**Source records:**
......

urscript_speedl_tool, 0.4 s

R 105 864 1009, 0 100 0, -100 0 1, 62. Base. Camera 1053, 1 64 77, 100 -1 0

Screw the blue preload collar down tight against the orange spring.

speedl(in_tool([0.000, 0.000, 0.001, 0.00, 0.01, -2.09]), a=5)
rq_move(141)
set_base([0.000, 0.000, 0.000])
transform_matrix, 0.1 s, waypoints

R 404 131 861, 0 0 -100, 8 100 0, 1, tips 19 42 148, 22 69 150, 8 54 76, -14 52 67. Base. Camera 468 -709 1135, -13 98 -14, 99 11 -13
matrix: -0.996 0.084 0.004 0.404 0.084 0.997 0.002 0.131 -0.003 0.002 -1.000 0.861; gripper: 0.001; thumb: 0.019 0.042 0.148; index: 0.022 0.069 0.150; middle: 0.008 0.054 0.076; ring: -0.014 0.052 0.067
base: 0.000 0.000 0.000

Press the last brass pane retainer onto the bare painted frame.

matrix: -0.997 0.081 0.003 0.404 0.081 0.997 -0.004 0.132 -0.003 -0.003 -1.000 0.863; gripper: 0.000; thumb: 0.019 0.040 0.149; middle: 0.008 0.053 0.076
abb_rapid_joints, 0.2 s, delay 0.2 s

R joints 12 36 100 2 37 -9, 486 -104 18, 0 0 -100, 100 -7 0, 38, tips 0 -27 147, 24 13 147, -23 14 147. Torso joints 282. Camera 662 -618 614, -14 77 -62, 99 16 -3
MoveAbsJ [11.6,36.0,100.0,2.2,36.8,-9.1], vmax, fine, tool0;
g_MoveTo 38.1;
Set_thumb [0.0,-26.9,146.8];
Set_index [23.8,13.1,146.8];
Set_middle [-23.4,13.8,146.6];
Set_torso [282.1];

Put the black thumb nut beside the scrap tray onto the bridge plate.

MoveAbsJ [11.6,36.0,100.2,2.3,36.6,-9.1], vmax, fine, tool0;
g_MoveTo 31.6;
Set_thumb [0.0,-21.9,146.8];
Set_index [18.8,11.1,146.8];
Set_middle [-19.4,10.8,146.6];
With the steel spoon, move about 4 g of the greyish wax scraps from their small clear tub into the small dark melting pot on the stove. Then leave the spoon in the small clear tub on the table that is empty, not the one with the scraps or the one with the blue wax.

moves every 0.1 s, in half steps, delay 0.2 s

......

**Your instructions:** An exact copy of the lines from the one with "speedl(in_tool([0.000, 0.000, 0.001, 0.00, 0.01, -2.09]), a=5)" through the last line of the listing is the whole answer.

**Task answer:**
speedl(in_tool([0.000, 0.000, 0.001, 0.00, 0.01, -2.09]), a=5)
rq_move(141)
set_base([0.000, 0.000, 0.000])
transform_matrix, 0.1 s, waypoints

R 404 131 861, 0 0 -100, 8 100 0, 1, tips 19 42 148, 22 69 150, 8 54 76, -14 52 67. Base. Camera 468 -709 1135, -13 98 -14, 99 11 -13
matrix: -0.996 0.084 0.004 0.404 0.084 0.997 0.002 0.131 -0.003 0.002 -1.000 0.861; gripper: 0.001; thumb: 0.019 0.042 0.148; index: 0.022 0.069 0.150; middle: 0.008 0.054 0.076; ring: -0.014 0.052 0.067
base: 0.000 0.000 0.000

Press the last brass pane retainer onto the bare painted frame.

matrix: -0.997 0.081 0.003 0.404 0.081 0.997 -0.004 0.132 -0.003 -0.003 -1.000 0.863; gripper: 0.000; thumb: 0.019 0.040 0.149; middle: 0.008 0.053 0.076
abb_rapid_joints, 0.2 s, delay 0.2 s

R joints 12 36 100 2 37 -9, 486 -104 18, 0 0 -100, 100 -7 0, 38, tips 0 -27 147, 24 13 147, -23 14 147. Torso joints 282. Camera 662 -618 614, -14 77 -62, 99 16 -3
MoveAbsJ [11.6,36.0,100.0,2.2,36.8,-9.1], vmax, fine, tool0;
g_MoveTo 38.1;
Set_thumb [0.0,-26.9,146.8];
Set_index [23.8,13.1,146.8];
Set_middle [-23.4,13.8,146.6];
Set_torso [282.1];

Put the black thumb nut beside the scrap tray onto the bridge plate.

MoveAbsJ [11.6,36.0,100.2,2.3,36.6,-9.1], vmax, fine, tool0;
g_MoveTo 31.6;
Set_thumb [0.0,-21.9,146.8];
Set_index [18.8,11.1,146.8];
Set_middle [-19.4,10.8,146.6];
With the steel spoon, move about 4 g of the greyish wax scraps from their small clear tub into the small dark melting pot on the stove. Then leave the spoon in the small clear tub on the table that is empty, not the one with the scraps or the one with the blue wax.

moves every 0.1 s, in half steps, delay 0.2 s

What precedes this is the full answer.